Chitosan triggers tolerance to Pythium myriotylum infection in ginger (Zingiber officinale) by modulating multiple defense signaling pathways

Abstract

In this study, we evaluated the potential of abscisic acid, brassinolide, isoxaben, hexanoic acid, β-aminobutyric acid, oligogalacturonic acid, flagellin 22, chitosan, methyl salicylate and pipecolic acid in suppressing the soft rot disease in ginger (Zingiber officinale) caused by the necrotrophic oomycete pathogen Pythium myriotylum. Of the ten elicitors tested, the treatment with 100 μM chitosan curtailed the disease severity in ginger to ∼36%. We examined the differential modulation in different parameters between the chitosan treated P. myriotylum inoculated (CTI) and the untreated inoculated (UTI) ginger plants. The ROS generator RBOHD was induced in CTI plants whereas the different ROS scavengers were modulated variously between the two regimens. While the biosynthetic and signaling genes of the jasmonic acid and ethylene were induced in CTI plants, salicylic acid signaling genes were suppressed. The chitosan treatment induced the HR marker gene HSR203J in ginger and suppressed the expression of cell death markers HIN1, AIF1 and AIF2. Similarly, while the lignin biosynthetic genes were mostly upregulated, the cell wall homeostasis genes EXLA2, INV3 and WAK2-LIKE were suppressed. Total phenylpropanoids declined in both the regimens, but the level of decline was less in the CTI plants. The histopathology showed retarded pathogen ingress in CTI plants.
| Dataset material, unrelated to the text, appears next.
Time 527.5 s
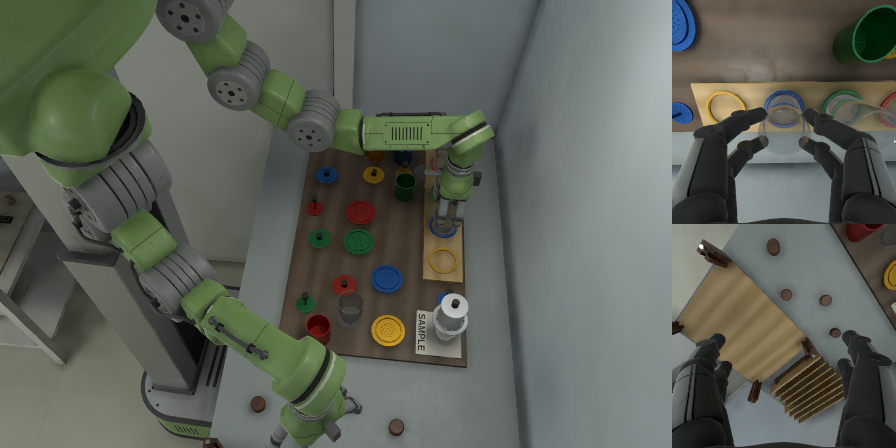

Well diffusion assays revealed non-toxicity of chitosan to the pathogen. The data highlight that the orchestration pattern of defense pathways in chitosan primed ginger and the pathogen induced basal defense pathways operated in a resistant plant host are loosely parallel. The results demonstrate the ability of chitosan to prime standing ginger plants against soft rot disease and implicate the potential of integrating chitosan for the sustainable management of ginger soft rot.